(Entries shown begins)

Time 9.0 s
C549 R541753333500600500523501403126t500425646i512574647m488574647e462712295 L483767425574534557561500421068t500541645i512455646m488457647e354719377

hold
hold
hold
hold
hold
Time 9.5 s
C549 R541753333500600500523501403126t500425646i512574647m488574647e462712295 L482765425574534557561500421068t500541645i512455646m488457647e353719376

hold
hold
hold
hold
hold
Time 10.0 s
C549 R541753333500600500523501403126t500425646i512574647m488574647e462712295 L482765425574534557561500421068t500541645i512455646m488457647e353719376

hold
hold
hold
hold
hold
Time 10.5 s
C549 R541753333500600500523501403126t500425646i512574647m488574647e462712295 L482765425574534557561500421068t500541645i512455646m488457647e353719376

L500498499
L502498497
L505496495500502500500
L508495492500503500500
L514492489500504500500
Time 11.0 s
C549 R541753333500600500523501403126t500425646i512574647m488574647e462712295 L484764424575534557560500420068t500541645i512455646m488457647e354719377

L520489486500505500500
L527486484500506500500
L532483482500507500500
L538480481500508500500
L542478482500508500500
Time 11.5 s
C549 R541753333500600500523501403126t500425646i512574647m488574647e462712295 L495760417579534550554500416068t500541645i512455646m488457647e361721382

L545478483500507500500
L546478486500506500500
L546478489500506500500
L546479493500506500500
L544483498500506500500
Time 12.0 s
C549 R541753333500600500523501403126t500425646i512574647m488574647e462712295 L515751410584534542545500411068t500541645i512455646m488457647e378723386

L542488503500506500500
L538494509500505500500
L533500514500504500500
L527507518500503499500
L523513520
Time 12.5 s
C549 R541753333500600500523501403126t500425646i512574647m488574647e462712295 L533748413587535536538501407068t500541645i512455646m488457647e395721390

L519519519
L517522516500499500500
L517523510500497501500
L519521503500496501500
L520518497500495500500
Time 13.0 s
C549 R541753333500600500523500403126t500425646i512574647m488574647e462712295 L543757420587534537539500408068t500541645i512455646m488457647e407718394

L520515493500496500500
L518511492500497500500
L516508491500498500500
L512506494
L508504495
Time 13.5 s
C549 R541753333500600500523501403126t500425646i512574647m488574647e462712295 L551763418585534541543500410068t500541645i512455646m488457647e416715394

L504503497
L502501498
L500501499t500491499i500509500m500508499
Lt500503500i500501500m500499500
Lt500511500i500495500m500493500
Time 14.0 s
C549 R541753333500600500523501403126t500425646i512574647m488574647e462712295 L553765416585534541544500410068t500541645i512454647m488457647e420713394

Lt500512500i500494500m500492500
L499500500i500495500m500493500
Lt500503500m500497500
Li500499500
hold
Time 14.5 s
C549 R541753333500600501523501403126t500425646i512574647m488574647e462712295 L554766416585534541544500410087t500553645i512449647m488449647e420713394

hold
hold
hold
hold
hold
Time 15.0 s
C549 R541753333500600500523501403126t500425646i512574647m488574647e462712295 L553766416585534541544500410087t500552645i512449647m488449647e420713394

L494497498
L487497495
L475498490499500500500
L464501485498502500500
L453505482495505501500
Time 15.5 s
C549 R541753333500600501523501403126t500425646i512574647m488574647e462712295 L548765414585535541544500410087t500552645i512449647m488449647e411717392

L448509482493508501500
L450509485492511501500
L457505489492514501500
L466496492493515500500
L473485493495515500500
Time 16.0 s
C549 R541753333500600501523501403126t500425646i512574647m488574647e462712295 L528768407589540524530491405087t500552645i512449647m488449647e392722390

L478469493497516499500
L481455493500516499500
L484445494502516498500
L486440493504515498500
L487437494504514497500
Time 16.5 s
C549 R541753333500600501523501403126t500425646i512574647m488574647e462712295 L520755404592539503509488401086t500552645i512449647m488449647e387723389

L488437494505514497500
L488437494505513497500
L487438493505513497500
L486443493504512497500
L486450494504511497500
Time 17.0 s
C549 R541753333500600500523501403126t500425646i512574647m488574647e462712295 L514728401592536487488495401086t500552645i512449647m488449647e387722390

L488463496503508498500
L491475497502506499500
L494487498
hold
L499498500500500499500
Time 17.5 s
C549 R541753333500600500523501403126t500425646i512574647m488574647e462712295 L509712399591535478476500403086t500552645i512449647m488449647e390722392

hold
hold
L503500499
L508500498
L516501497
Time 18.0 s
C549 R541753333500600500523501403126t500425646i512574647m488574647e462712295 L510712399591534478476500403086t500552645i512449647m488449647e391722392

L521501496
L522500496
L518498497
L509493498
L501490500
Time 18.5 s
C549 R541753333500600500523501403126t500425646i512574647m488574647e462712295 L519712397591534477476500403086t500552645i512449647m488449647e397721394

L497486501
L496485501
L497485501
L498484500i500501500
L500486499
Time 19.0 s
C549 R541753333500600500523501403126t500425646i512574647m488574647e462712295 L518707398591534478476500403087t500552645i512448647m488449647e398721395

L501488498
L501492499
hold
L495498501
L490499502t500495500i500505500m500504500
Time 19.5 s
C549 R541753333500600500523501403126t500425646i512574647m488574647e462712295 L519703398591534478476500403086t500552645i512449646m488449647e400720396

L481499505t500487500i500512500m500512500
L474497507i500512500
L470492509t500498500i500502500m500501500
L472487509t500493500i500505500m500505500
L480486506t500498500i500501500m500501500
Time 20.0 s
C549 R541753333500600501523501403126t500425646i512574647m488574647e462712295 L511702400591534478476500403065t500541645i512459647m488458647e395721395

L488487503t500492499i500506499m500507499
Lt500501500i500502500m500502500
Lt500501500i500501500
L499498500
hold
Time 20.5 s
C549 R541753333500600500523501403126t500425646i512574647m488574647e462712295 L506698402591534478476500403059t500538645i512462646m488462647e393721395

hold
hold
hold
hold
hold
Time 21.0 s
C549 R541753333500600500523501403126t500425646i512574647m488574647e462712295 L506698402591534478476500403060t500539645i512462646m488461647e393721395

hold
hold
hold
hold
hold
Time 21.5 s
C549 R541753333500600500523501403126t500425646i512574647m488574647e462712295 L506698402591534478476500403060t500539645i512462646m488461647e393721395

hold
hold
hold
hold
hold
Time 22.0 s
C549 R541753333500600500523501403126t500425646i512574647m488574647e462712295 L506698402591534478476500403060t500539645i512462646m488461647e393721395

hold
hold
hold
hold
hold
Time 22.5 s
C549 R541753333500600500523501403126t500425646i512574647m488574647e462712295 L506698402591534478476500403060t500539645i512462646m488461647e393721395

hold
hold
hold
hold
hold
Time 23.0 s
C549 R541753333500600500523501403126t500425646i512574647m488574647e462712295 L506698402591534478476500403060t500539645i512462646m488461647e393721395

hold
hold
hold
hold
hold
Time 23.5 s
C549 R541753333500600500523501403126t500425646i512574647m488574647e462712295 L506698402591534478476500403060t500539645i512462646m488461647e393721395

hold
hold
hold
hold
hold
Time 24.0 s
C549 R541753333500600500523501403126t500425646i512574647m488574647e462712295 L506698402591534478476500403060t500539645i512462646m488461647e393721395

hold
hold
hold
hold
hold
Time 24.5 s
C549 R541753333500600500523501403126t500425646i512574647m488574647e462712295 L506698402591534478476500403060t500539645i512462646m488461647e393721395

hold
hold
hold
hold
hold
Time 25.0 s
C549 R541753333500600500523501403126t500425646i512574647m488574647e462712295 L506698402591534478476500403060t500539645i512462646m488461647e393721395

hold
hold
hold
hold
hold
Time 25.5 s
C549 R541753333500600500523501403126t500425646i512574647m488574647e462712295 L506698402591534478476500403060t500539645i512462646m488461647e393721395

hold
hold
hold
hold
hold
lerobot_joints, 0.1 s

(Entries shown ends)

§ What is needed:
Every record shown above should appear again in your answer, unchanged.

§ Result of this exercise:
Time 9.0 s
C549 R541753333500600500523501403126t500425646i512574647m488574647e462712295 L483767425574534557561500421068t500541645i512455646m488457647e354719377

hold
hold
hold
hold
hold
Time 9.5 s
C549 R541753333500600500523501403126t500425646i512574647m488574647e462712295 L482765425574534557561500421068t500541645i512455646m488457647e353719376

hold
hold
hold
hold
hold
Time 10.0 s
C549 R541753333500600500523501403126t500425646i512574647m488574647e462712295 L482765425574534557561500421068t500541645i512455646m488457647e353719376

hold
hold
hold
hold
hold
Time 10.5 s
C549 R541753333500600500523501403126t500425646i512574647m488574647e462712295 L482765425574534557561500421068t500541645i512455646m488457647e353719376

L500498499
L502498497
L505496495500502500500
L508495492500503500500
L514492489500504500500
Time 11.0 s
C549 R541753333500600500523501403126t500425646i512574647m488574647e462712295 L484764424575534557560500420068t500541645i512455646m488457647e354719377

L520489486500505500500
L527486484500506500500
L532483482500507500500
L538480481500508500500
L542478482500508500500
Time 11.5 s
C549 R541753333500600500523501403126t500425646i512574647m488574647e462712295 L495760417579534550554500416068t500541645i512455646m488457647e361721382

L545478483500507500500
L546478486500506500500
L546478489500506500500
L546479493500506500500
L544483498500506500500
Time 12.0 s
C549 R541753333500600500523501403126t500425646i512574647m488574647e462712295 L515751410584534542545500411068t500541645i512455646m488457647e378723386

L542488503500506500500
L538494509500505500500
L533500514500504500500
L527507518500503499500
L523513520
Time 12.5 s
C549 R541753333500600500523501403126t500425646i512574647m488574647e462712295 L533748413587535536538501407068t500541645i512455646m488457647e395721390

L519519519
L517522516500499500500
L517523510500497501500
L519521503500496501500
L520518497500495500500
Time 13.0 s
C549 R541753333500600500523500403126t500425646i512574647m488574647e462712295 L543757420587534537539500408068t500541645i512455646m488457647e407718394

L520515493500496500500
L518511492500497500500
L516508491500498500500
L512506494
L508504495
Time 13.5 s
C549 R541753333500600500523501403126t500425646i512574647m488574647e462712295 L551763418585534541543500410068t500541645i512455646m488457647e416715394

L504503497
L502501498
L500501499t500491499i500509500m500508499
Lt500503500i500501500m500499500
Lt500511500i500495500m500493500
Time 14.0 s
C549 R541753333500600500523501403126t500425646i512574647m488574647e462712295 L553765416585534541544500410068t500541645i512454647m488457647e420713394

Lt500512500i500494500m500492500
L499500500i500495500m500493500
Lt500503500m500497500
Li500499500
hold
Time 14.5 s
C549 R541753333500600501523501403126t500425646i512574647m488574647e462712295 L554766416585534541544500410087t500553645i512449647m488449647e420713394

hold
hold
hold
hold
hold
Time 15.0 s
C549 R541753333500600500523501403126t500425646i512574647m488574647e462712295 L553766416585534541544500410087t500552645i512449647m488449647e420713394

L494497498
L487497495
L475498490499500500500
L464501485498502500500
L453505482495505501500
Time 15.5 s
C549 R541753333500600501523501403126t500425646i512574647m488574647e462712295 L548765414585535541544500410087t500552645i512449647m488449647e411717392

L448509482493508501500
L450509485492511501500
L457505489492514501500
L466496492493515500500
L473485493495515500500
Time 16.0 s
C549 R541753333500600501523501403126t500425646i512574647m488574647e462712295 L528768407589540524530491405087t500552645i512449647m488449647e392722390

L478469493497516499500
L481455493500516499500
L484445494502516498500
L486440493504515498500
L487437494504514497500
Time 16.5 s
C549 R541753333500600501523501403126t500425646i512574647m488574647e462712295 L520755404592539503509488401086t500552645i512449647m488449647e387723389

L488437494505514497500
L488437494505513497500
L487438493505513497500
L486443493504512497500
L486450494504511497500
Time 17.0 s
C549 R541753333500600500523501403126t500425646i512574647m488574647e462712295 L514728401592536487488495401086t500552645i512449647m488449647e387722390

L488463496503508498500
L491475497502506499500
L494487498
hold
L499498500500500499500
Time 17.5 s
C549 R541753333500600500523501403126t500425646i512574647m488574647e462712295 L509712399591535478476500403086t500552645i512449647m488449647e390722392

hold
hold
L503500499
L508500498
L516501497
Time 18.0 s
C549 R541753333500600500523501403126t500425646i512574647m488574647e462712295 L510712399591534478476500403086t500552645i512449647m488449647e391722392

L521501496
L522500496
L518498497
L509493498
L501490500
Time 18.5 s
C549 R541753333500600500523501403126t500425646i512574647m488574647e462712295 L519712397591534477476500403086t500552645i512449647m488449647e397721394

L497486501
L496485501
L497485501
L498484500i500501500
L500486499
Time 19.0 s
C549 R541753333500600500523501403126t500425646i512574647m488574647e462712295 L518707398591534478476500403087t500552645i512448647m488449647e398721395

L501488498
L501492499
hold
L495498501
L490499502t500495500i500505500m500504500
Time 19.5 s
C549 R541753333500600500523501403126t500425646i512574647m488574647e462712295 L519703398591534478476500403086t500552645i512449646m488449647e400720396

L481499505t500487500i500512500m500512500
L474497507i500512500
L470492509t500498500i500502500m500501500
L472487509t500493500i500505500m500505500
L480486506t500498500i500501500m500501500
Time 20.0 s
C549 R541753333500600501523501403126t500425646i512574647m488574647e462712295 L511702400591534478476500403065t500541645i512459647m488458647e395721395

L488487503t500492499i500506499m500507499
Lt500501500i500502500m500502500
Lt500501500i500501500
L499498500
hold
Time 20.5 s
C549 R541753333500600500523501403126t500425646i512574647m488574647e462712295 L506698402591534478476500403059t500538645i512462646m488462647e393721395

hold
hold
hold
hold
hold
Time 21.0 s
C549 R541753333500600500523501403126t500425646i512574647m488574647e462712295 L506698402591534478476500403060t500539645i512462646m488461647e393721395

hold
hold
hold
hold
hold
Time 21.5 s
C549 R541753333500600500523501403126t500425646i512574647m488574647e462712295 L506698402591534478476500403060t500539645i512462646m488461647e393721395

hold
hold
hold
hold
hold
Time 22.0 s
C549 R541753333500600500523501403126t500425646i512574647m488574647e462712295 L506698402591534478476500403060t500539645i512462646m488461647e393721395

hold
hold
hold
hold
hold
Time 22.5 s
C549 R541753333500600500523501403126t500425646i512574647m488574647e462712295 L506698402591534478476500403060t500539645i512462646m488461647e393721395

hold
hold
hold
hold
hold
Time 23.0 s
C549 R541753333500600500523501403126t500425646i512574647m488574647e462712295 L506698402591534478476500403060t500539645i512462646m488461647e393721395

hold
hold
hold
hold
hold
Time 23.5 s
C549 R541753333500600500523501403126t500425646i512574647m488574647e462712295 L506698402591534478476500403060t500539645i512462646m488461647e393721395

hold
hold
hold
hold
hold
Time 24.0 s
C549 R541753333500600500523501403126t500425646i512574647m488574647e462712295 L506698402591534478476500403060t500539645i512462646m488461647e393721395

hold
hold
hold
hold
hold
Time 24.5 s
C549 R541753333500600500523501403126t500425646i512574647m488574647e462712295 L506698402591534478476500403060t500539645i512462646m488461647e393721395

hold
hold
hold
hold
hold
Time 25.0 s
C549 R541753333500600500523501403126t500425646i512574647m488574647e462712295 L506698402591534478476500403060t500539645i512462646m488461647e393721395

hold
hold
hold
hold
hold
Time 25.5 s
C549 R541753333500600500523501403126t500425646i512574647m488574647e462712295 L506698402591534478476500403060t500539645i512462646m488461647e393721395

hold
hold
hold
hold
hold
lerobot_joints, 0.1 s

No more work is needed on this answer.